Objective To assess the clinical effectiveness and safety of inductive treatment with arsenic trioxide (As203) for acute promyelocytic leukemia (APL). Methods Randomized controlled trials (RCTs) were identified from MEDLINE (1966 -July, 2005 ), EMBASE (1984 -July, 2005 ), The Cochrane Library ( Issue 3, 2005) and CBM- disc (1978 -July, 2005). The references of eligible studies were handsearched. RCTs of As203 treating for APL were included. Data were evaluated and extracted by two reviewers independently with designed extraction form. RevMan 4. 2.7 software was used for data analysis. Results Six RCTs involving 323 patients were included. Two studies reported that there was no statistical difference between As2O3 group and all-transretinoic acid (ATRA) group in mortality for patients with APL or APL patients with complications of desseminated intiavascular coagulation or cerebra hemorrhage.
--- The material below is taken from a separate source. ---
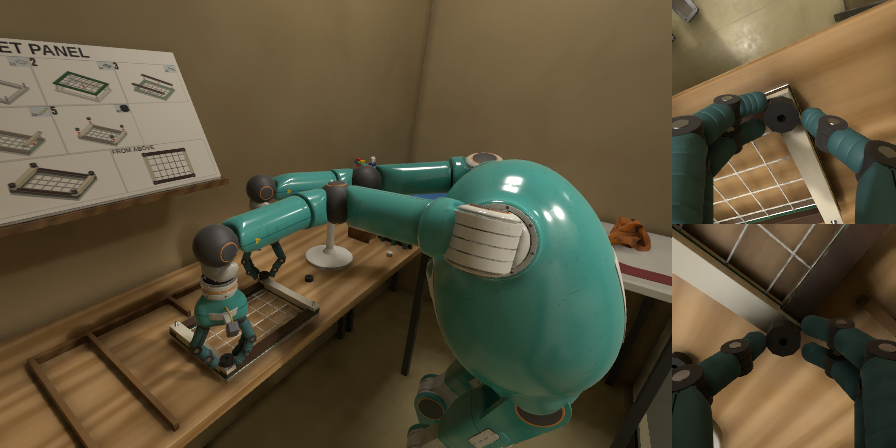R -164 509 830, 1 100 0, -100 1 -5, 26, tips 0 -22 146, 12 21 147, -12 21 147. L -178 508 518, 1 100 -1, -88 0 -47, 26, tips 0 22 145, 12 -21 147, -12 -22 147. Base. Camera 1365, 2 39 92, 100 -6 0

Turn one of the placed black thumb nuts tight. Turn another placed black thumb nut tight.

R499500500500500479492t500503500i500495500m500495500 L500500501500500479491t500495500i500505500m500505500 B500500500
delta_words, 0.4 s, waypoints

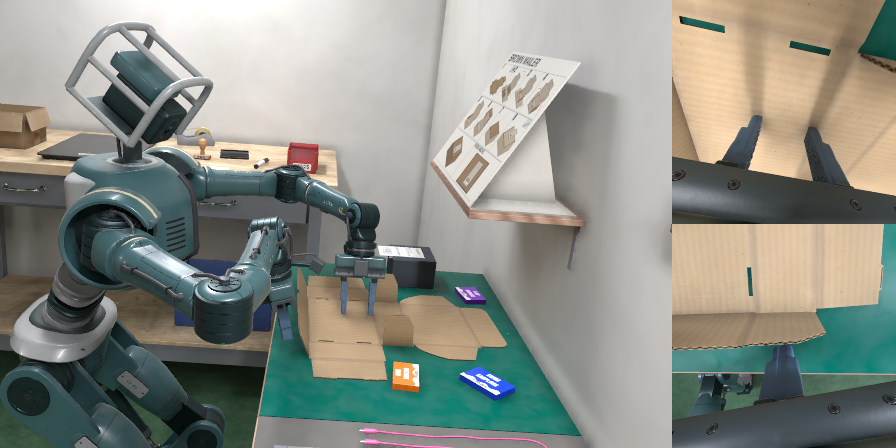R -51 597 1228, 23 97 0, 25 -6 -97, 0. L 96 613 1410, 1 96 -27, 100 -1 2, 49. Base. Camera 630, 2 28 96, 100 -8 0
The pooled result of 4 studies showed that there was no statistical difference with RR 0.98, 95 % CI 0.86 to 1.12 in complete remission (CR) rates between the two groups. The result of one study showed that the CR rate of patients with intravenous injection of As203 in 2 divided dosages with longer injection duration was higher with RR 1.31, 95% CI 0.86 to 1.12 compared with those with a single intravenous injection. Adverse effects in As2O3 group were less than ATRA group. Conclusions Inductive treatment with As2O3 for acute promyelocytic leukeuia has similar mortality and CR with less adverse effects compared with ATRA. More trials of high quality are required.